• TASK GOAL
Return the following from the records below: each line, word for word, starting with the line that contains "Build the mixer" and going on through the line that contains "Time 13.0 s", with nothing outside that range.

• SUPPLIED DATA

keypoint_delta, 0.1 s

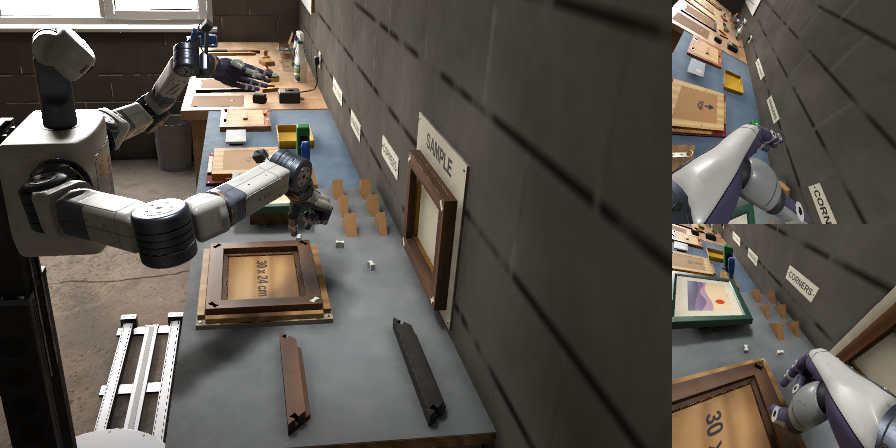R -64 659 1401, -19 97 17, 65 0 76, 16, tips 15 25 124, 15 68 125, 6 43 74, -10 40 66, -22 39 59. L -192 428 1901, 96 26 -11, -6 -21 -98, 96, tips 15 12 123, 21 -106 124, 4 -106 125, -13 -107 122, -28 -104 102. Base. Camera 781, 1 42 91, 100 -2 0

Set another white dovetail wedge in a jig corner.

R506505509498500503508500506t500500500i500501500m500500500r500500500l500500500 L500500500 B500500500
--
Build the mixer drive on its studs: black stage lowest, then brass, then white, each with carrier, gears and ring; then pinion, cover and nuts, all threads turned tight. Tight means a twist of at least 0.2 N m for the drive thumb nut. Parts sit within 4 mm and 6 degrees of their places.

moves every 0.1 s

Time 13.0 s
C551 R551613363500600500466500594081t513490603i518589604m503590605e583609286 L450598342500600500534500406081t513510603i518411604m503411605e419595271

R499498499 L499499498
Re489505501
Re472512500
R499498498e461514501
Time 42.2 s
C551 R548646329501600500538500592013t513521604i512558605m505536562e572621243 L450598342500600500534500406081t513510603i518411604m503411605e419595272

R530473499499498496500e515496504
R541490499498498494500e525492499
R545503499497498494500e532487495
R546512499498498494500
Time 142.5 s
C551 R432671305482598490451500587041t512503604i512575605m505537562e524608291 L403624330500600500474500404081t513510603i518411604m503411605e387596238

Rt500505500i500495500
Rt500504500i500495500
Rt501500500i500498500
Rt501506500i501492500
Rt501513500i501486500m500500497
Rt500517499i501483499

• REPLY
Build the mixer drive on its studs: black stage lowest, then brass, then white, each with carrier, gears and ring; then pinion, cover and nuts, all threads turned tight. Tight means a twist of at least 0.2 N m for the drive thumb nut. Parts sit within 4 mm and 6 degrees of their places.

moves every 0.1 s

Time 13.0 s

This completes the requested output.